1. Prinsip-prinsip dalam pelaksanaan dari tiap-tiap masalah atau diagnosa keperawatan yang ada dalam teori disesuaikan dengan prioritas keadaan klien.
2. Tahap pelaksanaan terdiri dari :
a. Keterampilan yang diperlukan pada penatalaksanaan adalah :
1) Kognitif adalah suatu keterampilan yang termasuk dalam kemampuan memecahkan masalah, membuat keputusan, berpikir kritis dan penilaian yang kreatif.
2) Interpersonal adalah suatu yang diperlukan dalam setiap aktivitas perawat yang meliputi keperawatan, konseling, pemberi support yang termasuk dalam kemampuan interpersonal diantaranya adalah perilaku, penguasaan ilmu pengetahuan, ketertarikan oleh penghargaan terhadap budaya klien, serta gaya hidup. Perawat akan mempunyai skill yang tinggi dalam hubungan interpersonal jika mereka mempunyai kesadaran akan sensitivitas terhadap yang lain.
3) Tekhnikal adalah suatu kemampuan yang tidak bisa dipisahkan dengan interpersonal skill seperti memanipulasi alat, memberikan suntikan, pembiayaan, evaluasi dan reposisi.
b. Tindakan Keperawatan
1) Mandiri atau independen adalah suatu tindakan perawat yang berorientasi pada tim kerja perawat dalam melakukan, menentukan, merencanakan dan mengevaluasi tindakannya :
a) Seorang perawat tidak dapat melakukan tindakan keperawatan sendiri, contoh : merubah posisi klien yang obesitas di atas tempat tidur.
b) Asisten memerlukan tingkat stres pada klien, contoh mengganti posisi klien yang obesitas di atas tempat tidur.
c) Perawat yang kurang mengerti tentang pemasangan infus harus mencari pertolongan yang mengerti pertolongan tersebut.
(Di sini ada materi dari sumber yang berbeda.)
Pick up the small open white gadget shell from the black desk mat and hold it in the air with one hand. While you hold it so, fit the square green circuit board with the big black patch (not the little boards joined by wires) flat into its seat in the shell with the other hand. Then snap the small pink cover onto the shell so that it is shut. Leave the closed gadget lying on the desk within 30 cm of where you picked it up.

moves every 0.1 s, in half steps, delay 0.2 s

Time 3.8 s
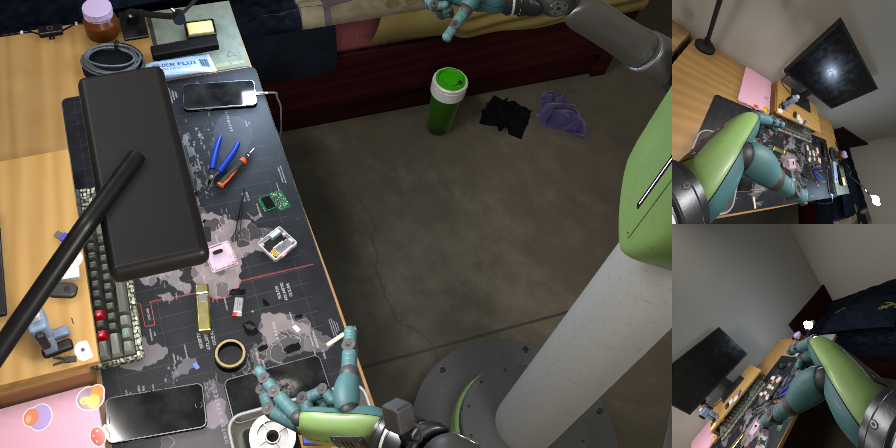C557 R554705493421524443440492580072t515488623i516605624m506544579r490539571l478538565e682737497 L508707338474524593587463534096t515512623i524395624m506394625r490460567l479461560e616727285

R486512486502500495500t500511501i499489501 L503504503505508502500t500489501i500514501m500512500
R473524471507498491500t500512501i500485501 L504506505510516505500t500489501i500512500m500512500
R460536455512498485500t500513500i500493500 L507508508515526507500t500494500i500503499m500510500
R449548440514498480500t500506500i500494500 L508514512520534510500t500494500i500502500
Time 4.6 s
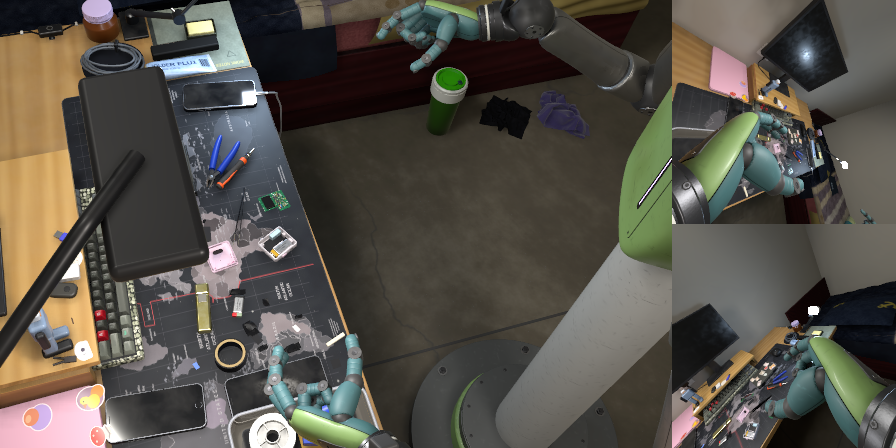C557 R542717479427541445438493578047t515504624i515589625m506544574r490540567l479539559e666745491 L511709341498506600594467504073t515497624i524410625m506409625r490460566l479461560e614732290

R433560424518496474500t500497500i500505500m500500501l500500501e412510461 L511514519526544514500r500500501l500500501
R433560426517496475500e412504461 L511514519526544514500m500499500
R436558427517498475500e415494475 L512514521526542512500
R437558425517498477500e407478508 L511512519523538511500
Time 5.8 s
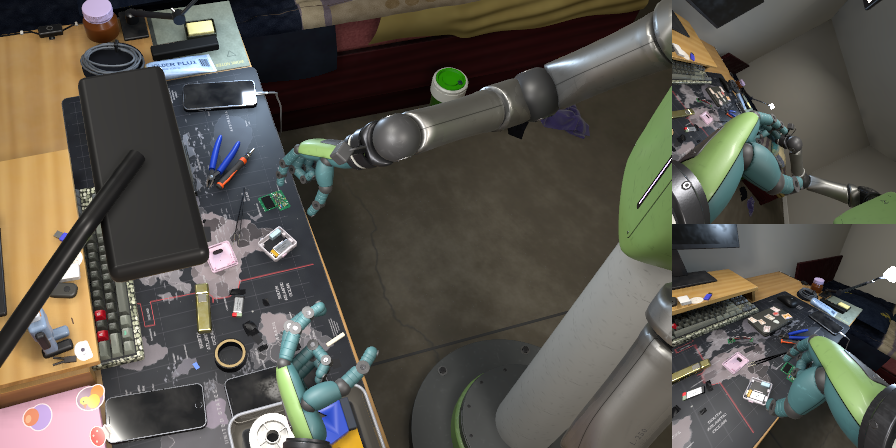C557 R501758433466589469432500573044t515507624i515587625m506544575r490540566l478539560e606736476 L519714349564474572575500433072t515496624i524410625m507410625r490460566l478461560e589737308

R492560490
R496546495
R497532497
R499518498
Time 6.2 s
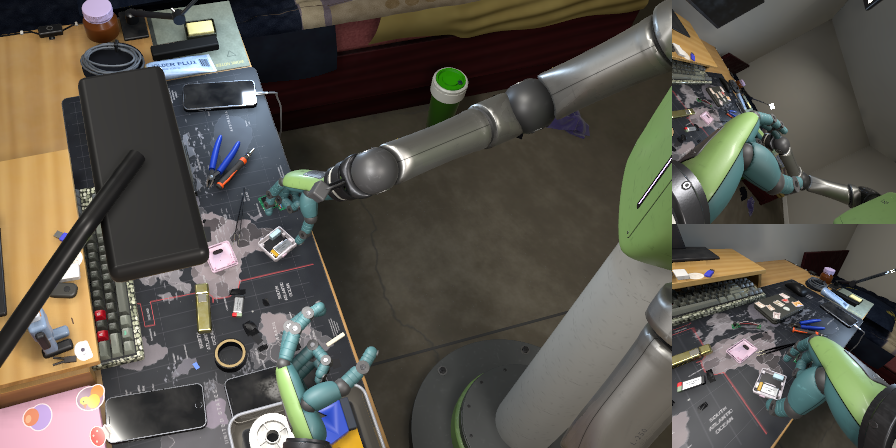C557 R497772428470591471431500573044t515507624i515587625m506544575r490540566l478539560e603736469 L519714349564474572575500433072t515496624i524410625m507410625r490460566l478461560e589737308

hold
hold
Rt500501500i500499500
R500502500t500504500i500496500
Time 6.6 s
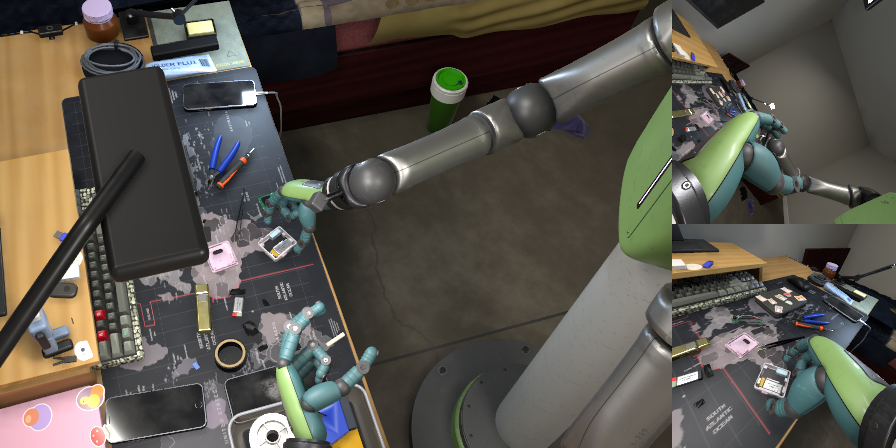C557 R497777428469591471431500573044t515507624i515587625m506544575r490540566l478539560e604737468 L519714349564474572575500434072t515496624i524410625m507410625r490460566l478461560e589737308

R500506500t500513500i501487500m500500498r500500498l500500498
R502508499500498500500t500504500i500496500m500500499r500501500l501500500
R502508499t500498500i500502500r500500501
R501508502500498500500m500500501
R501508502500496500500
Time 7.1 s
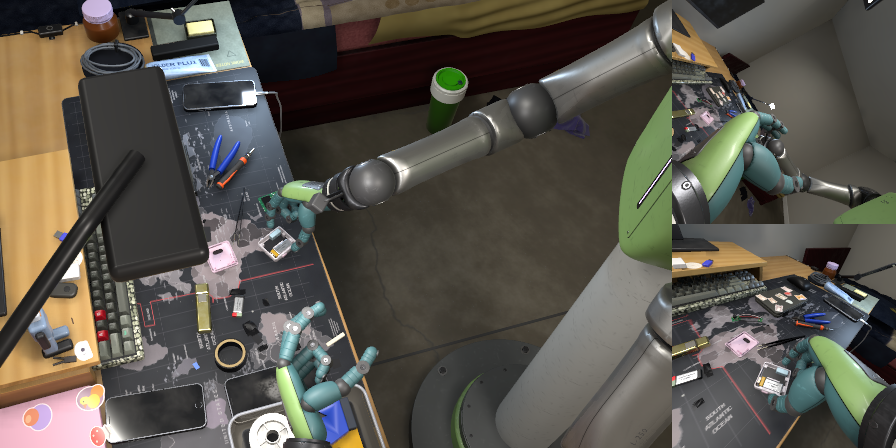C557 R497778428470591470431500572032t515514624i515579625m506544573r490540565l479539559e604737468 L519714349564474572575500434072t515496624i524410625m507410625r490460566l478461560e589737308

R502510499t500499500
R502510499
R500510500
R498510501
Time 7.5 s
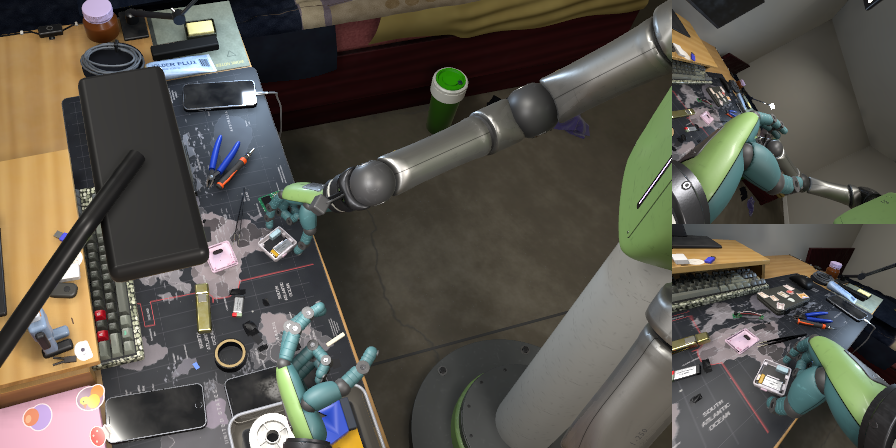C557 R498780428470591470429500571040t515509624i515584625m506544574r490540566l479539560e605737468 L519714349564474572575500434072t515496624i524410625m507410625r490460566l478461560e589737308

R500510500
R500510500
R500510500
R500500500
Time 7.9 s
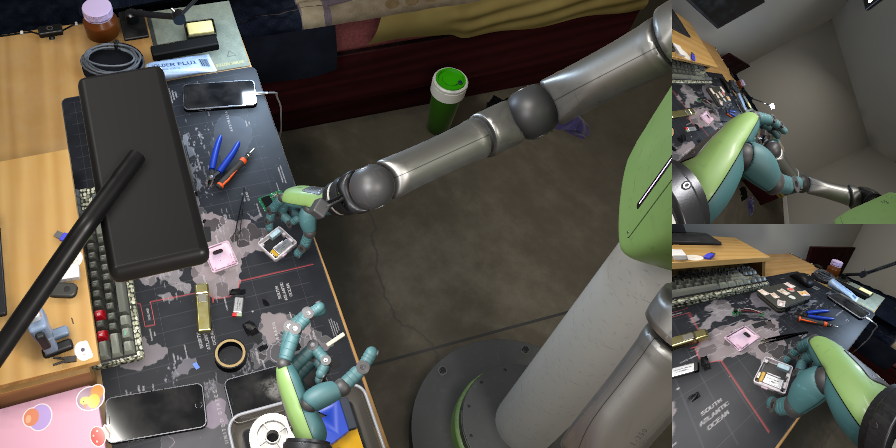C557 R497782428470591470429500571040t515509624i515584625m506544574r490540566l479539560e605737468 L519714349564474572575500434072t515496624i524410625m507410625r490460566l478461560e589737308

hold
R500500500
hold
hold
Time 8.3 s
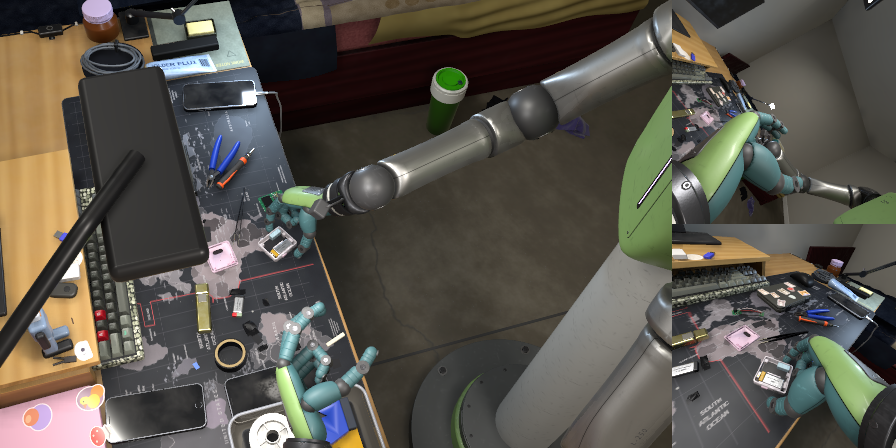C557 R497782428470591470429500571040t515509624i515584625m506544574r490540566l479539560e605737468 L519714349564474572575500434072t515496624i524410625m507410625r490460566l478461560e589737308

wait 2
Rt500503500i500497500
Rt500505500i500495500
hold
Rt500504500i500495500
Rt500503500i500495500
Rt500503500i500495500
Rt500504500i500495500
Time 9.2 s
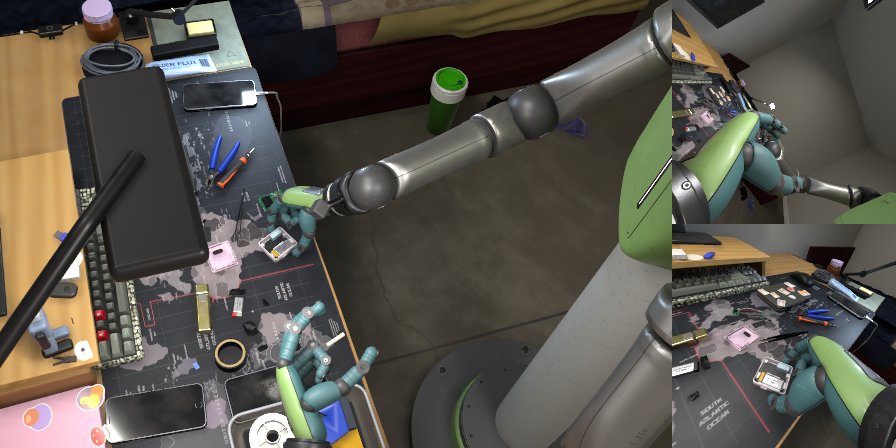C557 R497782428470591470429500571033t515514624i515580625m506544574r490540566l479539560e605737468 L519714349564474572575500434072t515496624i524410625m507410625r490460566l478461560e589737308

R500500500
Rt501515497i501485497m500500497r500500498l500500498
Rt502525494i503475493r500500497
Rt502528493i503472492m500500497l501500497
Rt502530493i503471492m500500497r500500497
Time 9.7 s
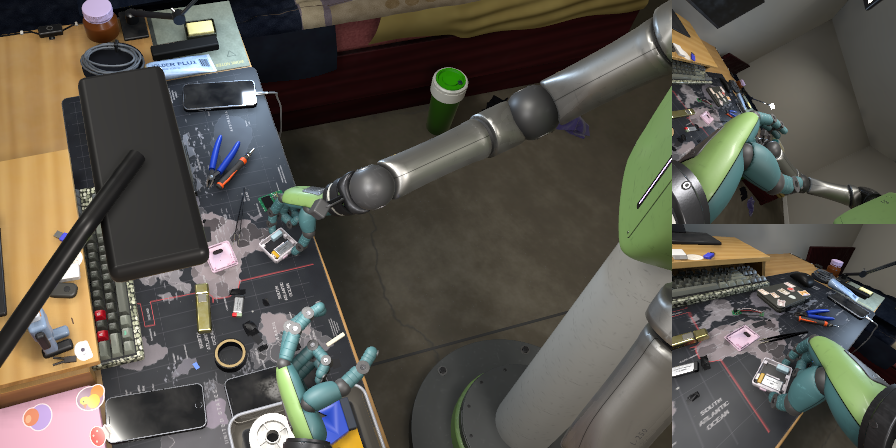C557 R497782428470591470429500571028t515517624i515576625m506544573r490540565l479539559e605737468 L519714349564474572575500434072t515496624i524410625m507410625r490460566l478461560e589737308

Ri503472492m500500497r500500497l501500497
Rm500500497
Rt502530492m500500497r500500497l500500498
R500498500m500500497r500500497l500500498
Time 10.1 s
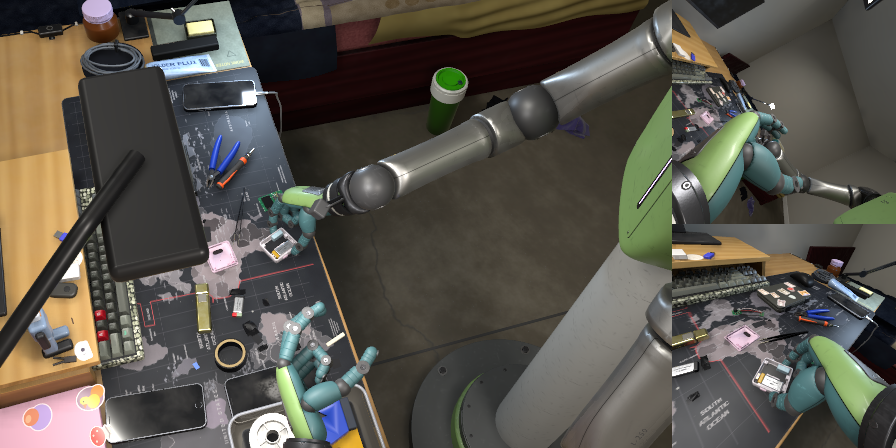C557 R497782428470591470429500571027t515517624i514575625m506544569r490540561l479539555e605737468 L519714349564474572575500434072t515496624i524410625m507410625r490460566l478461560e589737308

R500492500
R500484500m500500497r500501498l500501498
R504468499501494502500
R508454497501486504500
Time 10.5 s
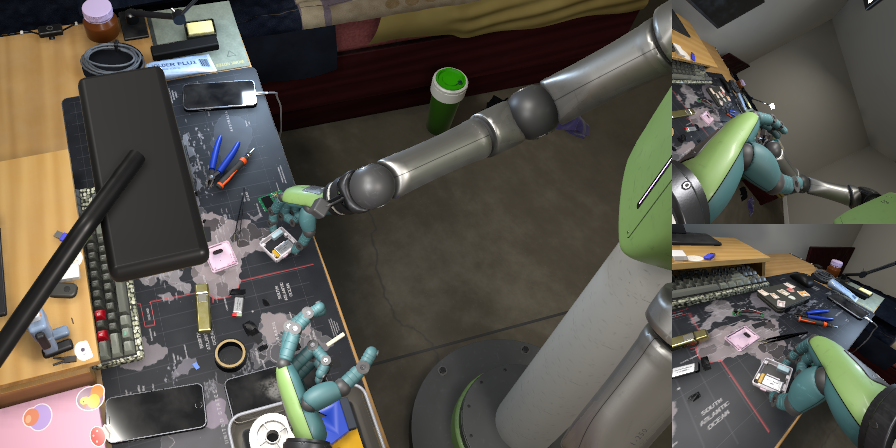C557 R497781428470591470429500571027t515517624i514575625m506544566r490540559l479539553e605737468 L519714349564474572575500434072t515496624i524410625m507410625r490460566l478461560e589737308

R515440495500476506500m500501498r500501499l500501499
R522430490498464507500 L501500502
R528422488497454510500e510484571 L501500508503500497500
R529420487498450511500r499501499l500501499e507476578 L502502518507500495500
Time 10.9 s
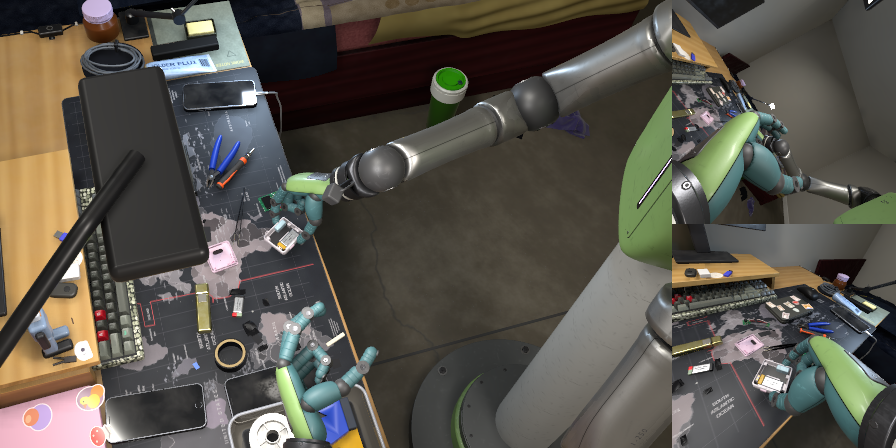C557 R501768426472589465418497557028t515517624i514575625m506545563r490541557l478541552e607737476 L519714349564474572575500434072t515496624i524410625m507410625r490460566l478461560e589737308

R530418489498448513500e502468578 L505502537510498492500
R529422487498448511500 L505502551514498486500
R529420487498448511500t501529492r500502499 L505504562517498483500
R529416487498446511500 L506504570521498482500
2) Interdependen atau kolaborasi adalah suatu tindakan bersifat kolaboratif tim kesehatan lainnya dalam menentukan perencanaan, pelaksanaan dan evaluasi terhadap klien yang dirawat, contoh : pemberian obat analgetik untuk mengatasi nyeri pada klien diperlukan kolaborasi dengan dokter.
c. Pendokumentasian Implementasi
Setelah dilakukan tindakan keperawatan, perawat mencatat tindakan tersebut
dan respon dari pasien dengan menggunakan format khusus pendokumentasian pada pelaksanaan.

EVALUASI
Setelah dilakukan implementasi keperawatan, maka hal yang perlu di evaluasi dari tindakan yang telah kita lakukan yaitu :
1. Bersihan jalan nafas efektif .
2. Pertukaran gas yang Adekuat.
3. Kebutuhan Nutrisi dan Cairan dapat terpenuhi.